Students of political science will generally agree that the three greatest works of this class, all displaying wide knowledge and deep thought, are De Tocqueville’s Democracy in America, first published in 1885; Bryce’s American Commonwealth, 1888; and Ostrogorski’s Democracy and the Organization of Political Parties, 1902. These works form a crescendo of censure upon American government, each re-examination of the subject confirming previous disapproval and adding to it.”
Needless to say that the writers referred to by Ford and others hereinafter referred to fully sustain his statements above quoted. Our government has not only been a failure on the essential point of justice as President Ford points out, but a still greater failure on the equally essential points of purity and efficiency. The democratic system in actual operation among us has been productive of corruption and mismanagement to such an extent as to cause and justify the almost universal verdict that popular misgovernment rather than popular government has been the outcome. Hence general dissatisfaction and unrest; hence the danger of revolutionary movements, with which we are openly threatened.

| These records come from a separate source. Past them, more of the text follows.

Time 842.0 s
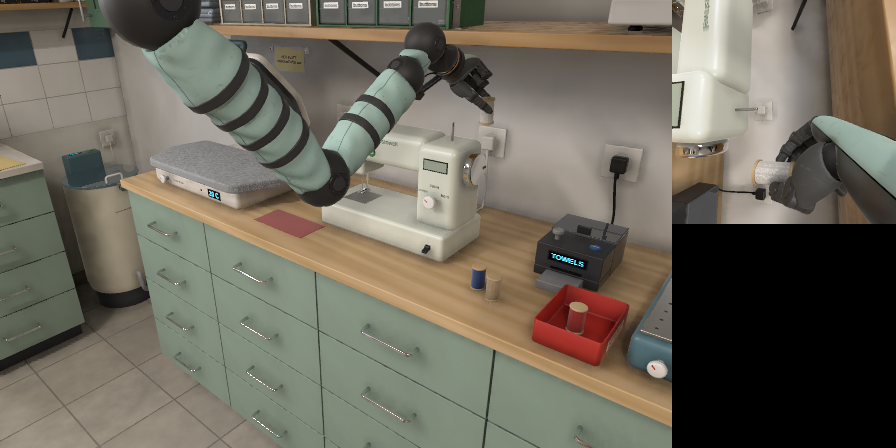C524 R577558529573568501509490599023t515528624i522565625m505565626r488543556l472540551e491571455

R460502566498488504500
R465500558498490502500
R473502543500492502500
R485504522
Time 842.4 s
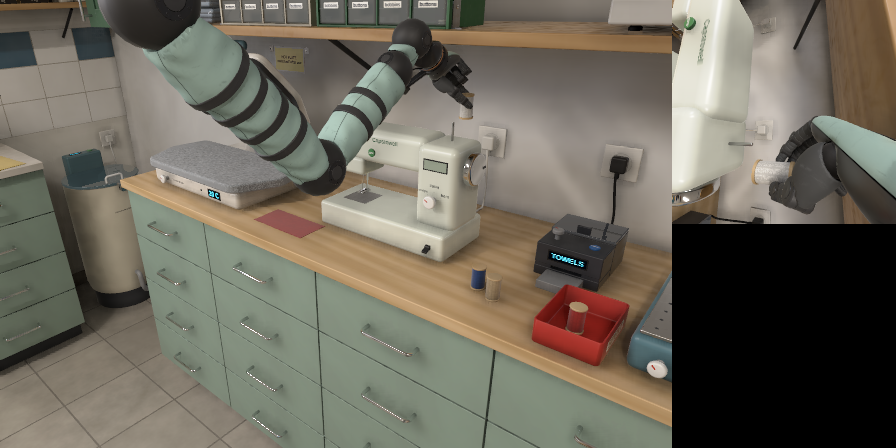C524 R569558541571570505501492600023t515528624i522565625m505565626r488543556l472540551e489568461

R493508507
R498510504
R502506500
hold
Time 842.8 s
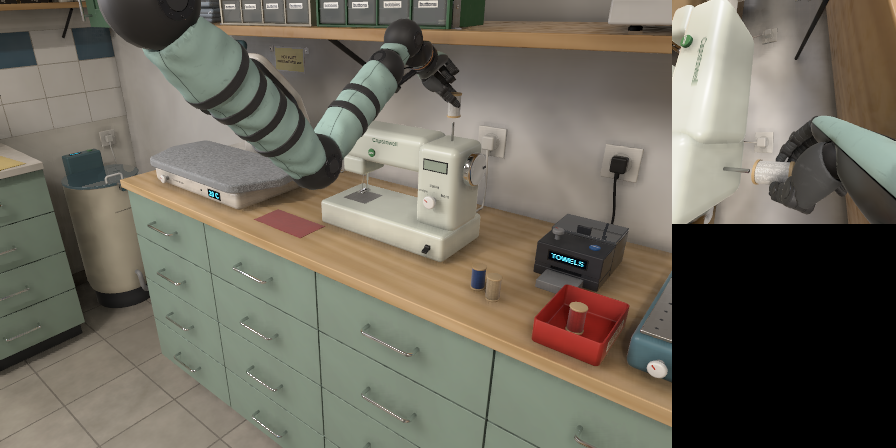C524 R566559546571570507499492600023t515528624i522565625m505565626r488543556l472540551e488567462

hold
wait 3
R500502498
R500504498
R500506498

It is often said that governments reflect the character of the people. If that were so in this country, as our people are conceded to be one of the most intelligent in the world, we would have one of its best working governments; instead of which we have one of the most wasteful, corrupt and inefficient. Our inferiority in this respect has been universally recognized both in this country and abroad for the last fifty years or more; it is a common-place of conversation; and has caused numberless Americans to feel rage and indignation at home and to suffer shame and humiliation abroad. It has been the subject of innumerable books, pamphlets, sermons and lectures; it has inspired denunciation, satire and invective in pulpit, and on platform; the press has reeked with the disgusting details of the corruption, ignorance and incompetence of our office holders. Everywhere in the United States is to be found great popular dissatisfaction with the operations of our government, profound distrust of its methods and spirit, and conviction that there has been a failure to reach the standards and to realize the hopes of the Fathers of the Republic. This dissatisfaction and distrust, this conviction of failure is not confined to any class; it pervades all classes; it is widespread; it is to be heard freely expressed day by day and hour by hour alike in the business office and in the bar-room, in the private dwelling and on the street; by the mechanic, banker, tradesman, laborer and lawyer. In short it is a matter of common knowledge that for about eighty years past the United States and each of them has been in many important respects badly, corruptly and inefficiently governed. Read for instance this statement recently published by an able American student and writer, and say whether it does not indicate a state of things fruitful with danger to the Republic, in two principal ways; one, that of its decay by corruption, the other by furnishing material for scandal and propaganda to its enemies.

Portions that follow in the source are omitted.